If The Competitive Firm Depicted In This Diagram Produces Output Q It Will

In the long run we should expect. This preview has intentionally blurred sections.

8 2 How Perfectly Competitive Firms Make Output Decisions

If a firm is in a competitive market and produces at q2 its average costs will be ac2.

If the competitive firm depicted in this diagram produces output q it will. The diagrams portray short run equilibrium but not long run equilibrium. Earn a normal profit. Refer to the above diagram.

Earn an economic profit. Achieve productive efficiency but not allocative efficiency. In industries with high fixed costs it can be more efficient to have a monopoly than several small firms.

Refer to the above diagram. C the firms goal is to charge a high price and make a small profit rather than a low price and no profit. The diagrams portray long run equilibrium but not short run equilibrium.

Earn a normal profit. Refer to the above diagrams which pertain to a purely competitive firm producing output q and the industry in which it operates. Achieve productive efficiency but not allocative efficiency.

Earn an economic profit. If this competitive firm produces output q it will. If this competitive firm produces output q it will.

Achieve productive efficiency but not allocative efficiency. A purely competitive firm is precluded from making economic profits in the long run because. Suffer an economic loss.
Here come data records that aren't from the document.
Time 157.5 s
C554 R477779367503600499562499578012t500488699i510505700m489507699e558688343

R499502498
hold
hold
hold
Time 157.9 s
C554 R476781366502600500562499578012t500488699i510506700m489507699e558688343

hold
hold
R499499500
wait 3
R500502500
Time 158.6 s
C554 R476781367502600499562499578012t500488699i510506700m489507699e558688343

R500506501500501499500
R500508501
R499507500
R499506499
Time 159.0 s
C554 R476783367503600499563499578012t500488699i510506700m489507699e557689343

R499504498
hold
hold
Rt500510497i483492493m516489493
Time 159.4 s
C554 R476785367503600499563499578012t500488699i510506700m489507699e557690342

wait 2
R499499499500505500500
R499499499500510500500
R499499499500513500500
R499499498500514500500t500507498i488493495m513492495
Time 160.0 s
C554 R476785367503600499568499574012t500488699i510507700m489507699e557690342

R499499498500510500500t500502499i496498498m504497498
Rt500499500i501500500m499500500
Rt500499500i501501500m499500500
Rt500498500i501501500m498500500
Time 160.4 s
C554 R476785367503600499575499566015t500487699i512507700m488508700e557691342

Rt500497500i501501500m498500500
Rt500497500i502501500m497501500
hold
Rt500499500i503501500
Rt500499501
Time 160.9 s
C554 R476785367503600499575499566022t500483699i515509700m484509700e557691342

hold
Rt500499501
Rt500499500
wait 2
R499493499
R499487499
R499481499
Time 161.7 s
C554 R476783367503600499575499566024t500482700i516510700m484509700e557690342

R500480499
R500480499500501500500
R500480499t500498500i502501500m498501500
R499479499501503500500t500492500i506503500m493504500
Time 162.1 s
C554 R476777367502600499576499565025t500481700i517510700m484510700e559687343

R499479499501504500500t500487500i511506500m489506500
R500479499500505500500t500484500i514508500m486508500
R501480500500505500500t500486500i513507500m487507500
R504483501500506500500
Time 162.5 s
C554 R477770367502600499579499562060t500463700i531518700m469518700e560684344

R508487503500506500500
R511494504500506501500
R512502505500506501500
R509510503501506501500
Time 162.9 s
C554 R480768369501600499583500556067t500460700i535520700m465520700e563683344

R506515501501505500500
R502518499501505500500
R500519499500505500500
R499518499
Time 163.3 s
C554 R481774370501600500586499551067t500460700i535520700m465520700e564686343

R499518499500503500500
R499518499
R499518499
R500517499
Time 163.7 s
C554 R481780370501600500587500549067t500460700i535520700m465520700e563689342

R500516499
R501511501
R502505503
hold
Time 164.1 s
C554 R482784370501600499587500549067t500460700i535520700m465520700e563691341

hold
Of unimpeded entry to the industry. Earn an economic profit. B what price will the firm charge to sell the output indicated in question a.

B although its average cost of production is lower when the firm produces q g units to be able to sell its output the firm will have to charge a price below average cost resulting in a loss. Earn a normal profit. Refer to the above diagrams which pertain to a purely competitive firm producing output q and the industry in which it operates.

D what is the firms total profit or loss at the profit maximizing or loss minimizing quantity. Refer to the above diagram. Demand is relatively elastic.

Suppose losses cause industry x to contract and as a result the prices of relevant inputs decline. 100 point if the competitive firm depicted in this diagram produces output q it will suffer an economic loss. Refer to the diagram.

Suffer an economic loss. For a profit maximizing firm in a perfectly competitive. If the competitive firm depicted in this diagram produces output q it will a.

Firms tot leave the industry market supply to fall and product price to rise. C what is the total cost to produce the profit maximizing or loss minimizing quantity. A monopoly can increase output to q1 and benefit from lower long run average costs ac1.

Sign up to view the full version. E the monopolistically competitive firm depicted in the diagram is. Market it will choose the output where price is equal to marginal cost.

Pmrar only true in perfectly competitive market 2 condition for profit maximization is mrmc true in any type of market 3 combine these two results together. The diagrams portray both long run and short run equilibrium.